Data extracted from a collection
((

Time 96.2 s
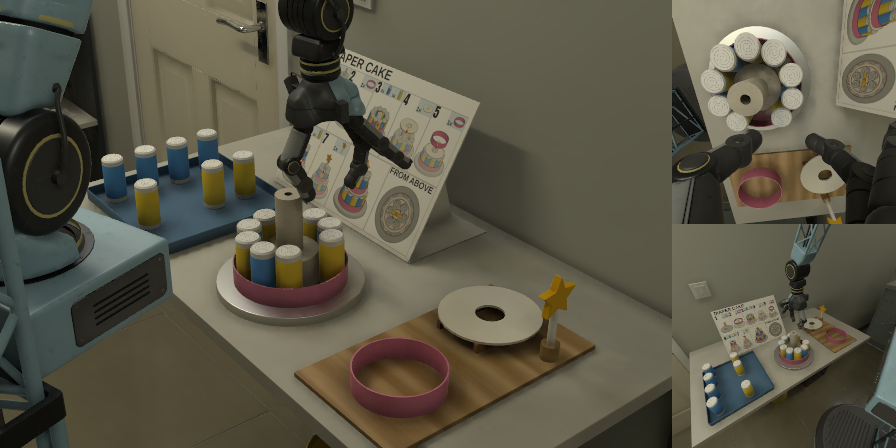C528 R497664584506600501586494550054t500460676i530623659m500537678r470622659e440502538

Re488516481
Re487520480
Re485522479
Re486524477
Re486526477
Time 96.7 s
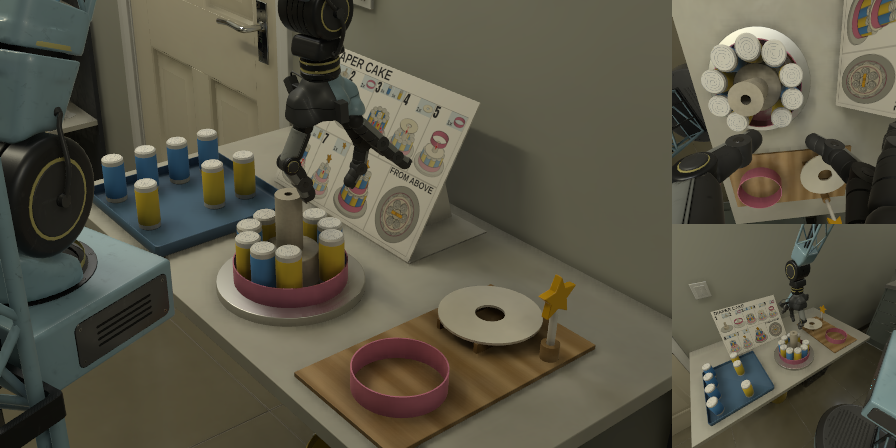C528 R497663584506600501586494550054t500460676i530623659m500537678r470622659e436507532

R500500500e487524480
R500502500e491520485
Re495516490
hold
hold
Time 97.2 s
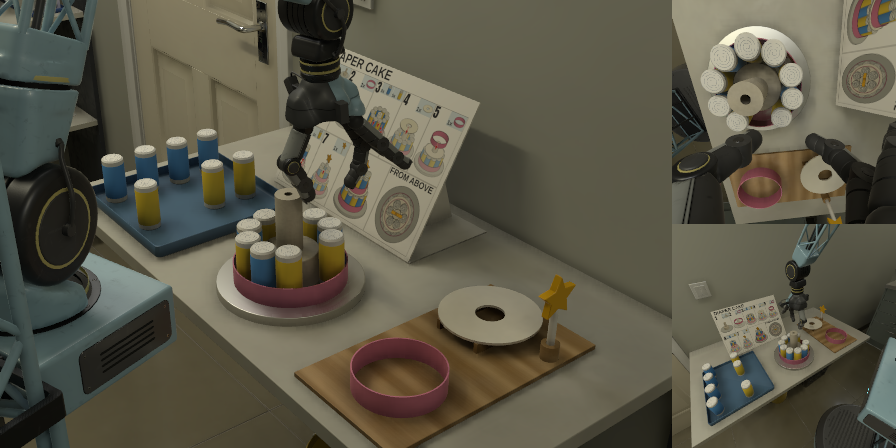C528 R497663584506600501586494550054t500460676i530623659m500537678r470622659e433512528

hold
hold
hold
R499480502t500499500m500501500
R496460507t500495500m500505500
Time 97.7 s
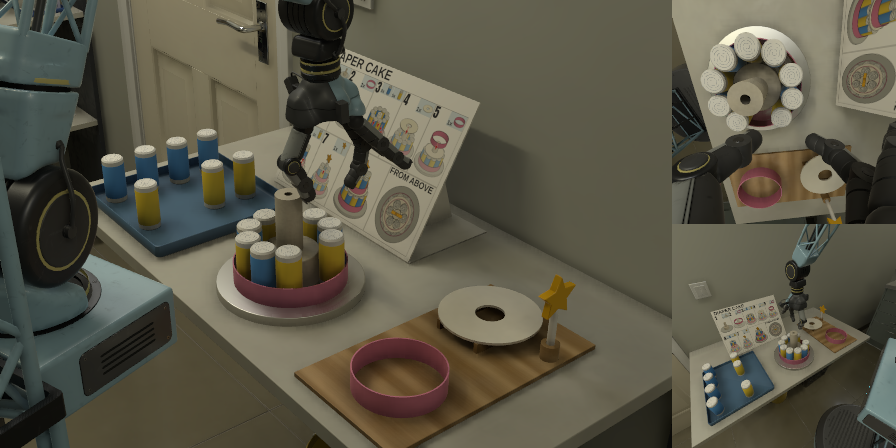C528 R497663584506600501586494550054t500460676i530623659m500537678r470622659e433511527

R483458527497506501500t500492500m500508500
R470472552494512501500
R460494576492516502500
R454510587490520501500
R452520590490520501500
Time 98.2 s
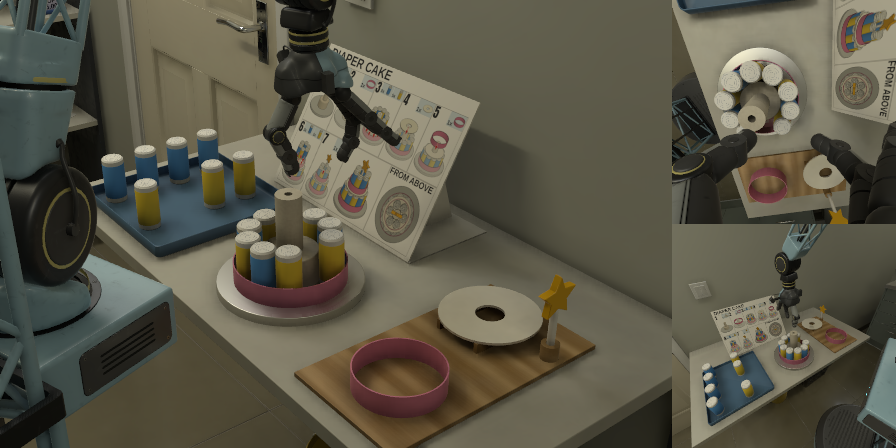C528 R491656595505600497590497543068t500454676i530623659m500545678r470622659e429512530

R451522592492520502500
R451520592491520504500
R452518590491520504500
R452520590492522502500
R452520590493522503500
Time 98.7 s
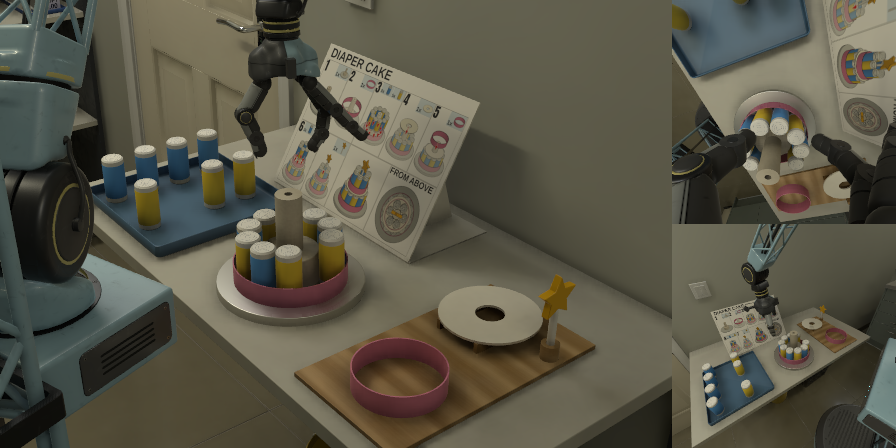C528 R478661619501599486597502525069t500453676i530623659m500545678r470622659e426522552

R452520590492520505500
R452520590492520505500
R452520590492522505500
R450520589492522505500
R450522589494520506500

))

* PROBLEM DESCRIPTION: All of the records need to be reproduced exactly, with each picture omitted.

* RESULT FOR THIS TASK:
Time 96.2 s
C528 R497664584506600501586494550054t500460676i530623659m500537678r470622659e440502538

Re488516481
Re487520480
Re485522479
Re486524477
Re486526477
Time 96.7 s
C528 R497663584506600501586494550054t500460676i530623659m500537678r470622659e436507532

R500500500e487524480
R500502500e491520485
Re495516490
hold
hold
Time 97.2 s
C528 R497663584506600501586494550054t500460676i530623659m500537678r470622659e433512528

hold
hold
hold
R499480502t500499500m500501500
R496460507t500495500m500505500
Time 97.7 s
C528 R497663584506600501586494550054t500460676i530623659m500537678r470622659e433511527

R483458527497506501500t500492500m500508500
R470472552494512501500
R460494576492516502500
R454510587490520501500
R452520590490520501500
Time 98.2 s
C528 R491656595505600497590497543068t500454676i530623659m500545678r470622659e429512530

R451522592492520502500
R451520592491520504500
R452518590491520504500
R452520590492522502500
R452520590493522503500
Time 98.7 s
C528 R478661619501599486597502525069t500453676i530623659m500545678r470622659e426522552

R452520590492520505500
R452520590492520505500
R452520590492522505500
R450520589492522505500
R450522589494520506500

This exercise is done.